Someone buying you a drink or meal. If someone offers you a drink at the table, when you call the cocktail waitress, you can say, bring me a drink.

Squeezers

Special cards with suit and rank printed at the corners, so these can be seen by just barely squeezing back the corners. (This is the ordinary card format now, but many years ago, cards had no markings in their corners.)

Street

In stud (and sometimes Hold’em), the dealing of a round of cards, usually preceded by its number, as third street, fifth street, and so on.

Super-bluff

This is a successful bluff against the holder of a strong hand. For example, I have a pat 7-4 in no-limit lowball. You and I both have a lot of chips. Someone opens for $4, I raise $40, and you come in cold behind me. The first player does not call. After the draw, I bet $80. With only a momentary hesitation, you raise $200. I think you must have been slow-playing (see slow-play) a monster, and fold for the raise. You chuckle, and show a flash of paint in your hand as you muck it. You have just run a super-bluff.

Time!

1. A request by a player for more time to contemplate his action. In some clubs, unless a player calls time, others may act behind him, and if they do, his hand may become dead.

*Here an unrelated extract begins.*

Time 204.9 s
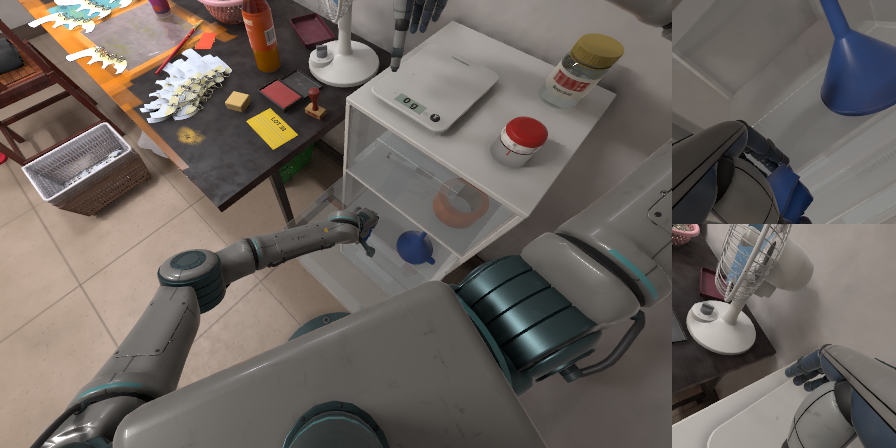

2. The verbal request by a house employee for the players to pay their time.

Treedlededee

Three cards, please. This is heard at the time of the draw in a draw poker game.

Turn

This is the fourth community card that is dealt in Texas Hold’em and Omaha.

Tx

This is shorthand for thanks. Used in the chat facility while playing poker in an online card room. Usually typed in response to Nh.

Ty

This is shorthand for thank you. Used in the chat facility while playing poker in an online card room. Usually typed in response to Nh.

Tyvm

This is shorthand for thank you very much. Used in the chat facility while playing poker in an online card room.

Up

1. Winning. How much you up?

2. In high poker, two pair, when referring only to the higher pair.

Ups

In high (draw, usually), the top pair in a two-pair hand. If two players have two pair, one might say, what are your ups? Wanting to know whether the other has, for example, aces up or kings up.

Up scope!

I raise.

Upstairs!

I raise.

Up the slope!

I raise.

Yo

Yoleven.

Yoleven

11, in respect to the size of a bet. Probably comes from craps dealers who pronounce the word clearly, loudly, and distinctly to distinguish amid all the casino noise from the similar sounding seven. Often they drag it out to eeyoleven, and this is sometimes shortened to eeyo, also yo.

Z-game

This is the smallest game in a card room or casino, the opposite of A-game.

Zombie

A poker player with no poker tell, one who has a poker face, shows no emotion, and otherwise exhibits no behavior to give away his holdings.

Zuke

Toke. This term is generally used only by dealers.